In 1909 Catterall became leader of the promenade concerts at the Queen's Hall.[4] In 1911 he acquired the violin made by Jean Baptiste Vuillaume, c. 1843, which had belonged to Ferdinand David.[5] In 1907 he was appointed Professor of violin at the Royal Manchester College of Music (a post he held for many years) and became leader of the Hallé Orchestra, where he remained until 1925. In 1913 he obtained the 'Baillot-Pommereau' 1694 instrument by Antonio Stradivarius,[6] and in September of that year performed the Violin Concerto BV 243 of Ferruccio Busoni with the Queen's Hall Orchestra under Henry Wood.[7] He later gave the English premiere, also at a prom, of the (1911–1912) Violin concerto of Samuel Coleridge-Taylor, which had been dedicated to Maud Powell.[8]

Chamber music

In addition to his orchestral and teaching work, Catterall was active in chamber music throughout his career. In 1915 Frederick Delius wrote a Sonata for violin and piano for Catterall and the pianist R.J. Forbes.[9] He led the Catterall Players, an ensemble for chamber performance, which performed the Elgar quintet in 1921.[10] He had connections with the London Chamber Music Players (led by Albert Sammons), with the pianist William Murdoch (pianist) and 'cellist W. H. Squire, and in 1910 founded and led a string quartet under his own name, known as the Catterall Quartet. In this John S. Bridge played 2nd violin,[11] Frank S. Park (viola) and Johan C. Hock (cello). Hans Keller described their work as 'imaginative'.[12] From 1926 to 1931 Laurance Turner was second violin in the quartet.[13]

The quartet made recordings for His Master's Voice in the early 1920s, including Beethoven's op 18 nos 1 (1922–1923) and 2 (1923–1924), Arensky 2nd Quartet op 35a, and the Brahms Quartet no 1 (June 1923).[14] They also recorded Beethoven op 130 at full length by the acoustic process, but this remained unissued.[15] Catterall also played in a Trio called The Manchester Trio.[16]

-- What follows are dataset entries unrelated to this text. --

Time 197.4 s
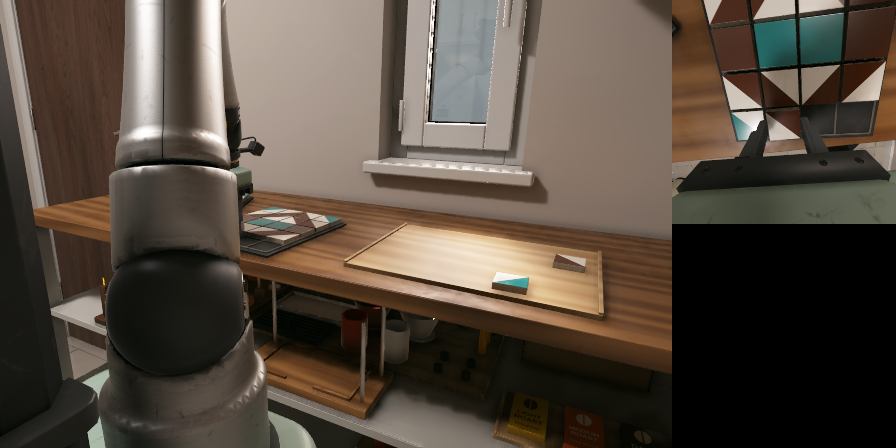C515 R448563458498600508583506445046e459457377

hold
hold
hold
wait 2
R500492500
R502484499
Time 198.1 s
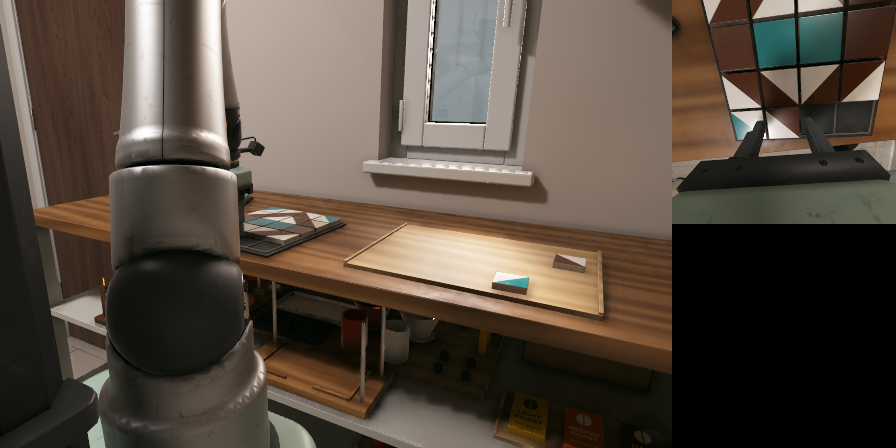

At the same time Catterall was recording for Columbia Records as a soloist in complete versions of Mozart's Concerto no 5 in A minor K219, and Bach's concerto for two violins with John S. Bridge, both under the direction of Hamilton Harty, c. 1924. The quartet also transferred to recording for Columbia. He recorded the Brahms violin sonata in D minor with Murdoch in November 1923. He also recorded by the electrical microphone process after 1925. In the 1933 Columbia catalogue the standard recording of Tchaikovsky's Trio no 2, op 50 (on 12 sides) was by Catterall, Murdoch and Squire.[17]

Move to London

After many years teaching at the Manchester College, Catterall became professor at the Royal Academy of Music in London.[18] Among his pupils were Harry Blech, Margaret Jones Wiles, Walter Appleyard, Eugene Genin, Arthur Leavins, Laurance Turner, Gloria Pashley, and also Olive Zorian (1916–1965) (founder and leader of the Zorian Quartet which pioneered works by Michael Tippett in 1943–44 and those of Britten soon afterwards). After leaving the Hallé orchestra he concentrated on solo work, performing for example the Beethoven concerto under Thomas Beecham with the London Symphony Orchestra in March 1927.[19] He also developed as a conductor, taking the third concert of the 1929 Delius Festival at the Queen's Hall (Eventyr, Cynara, Piano concerto, Arabesk and Appalachia).[20]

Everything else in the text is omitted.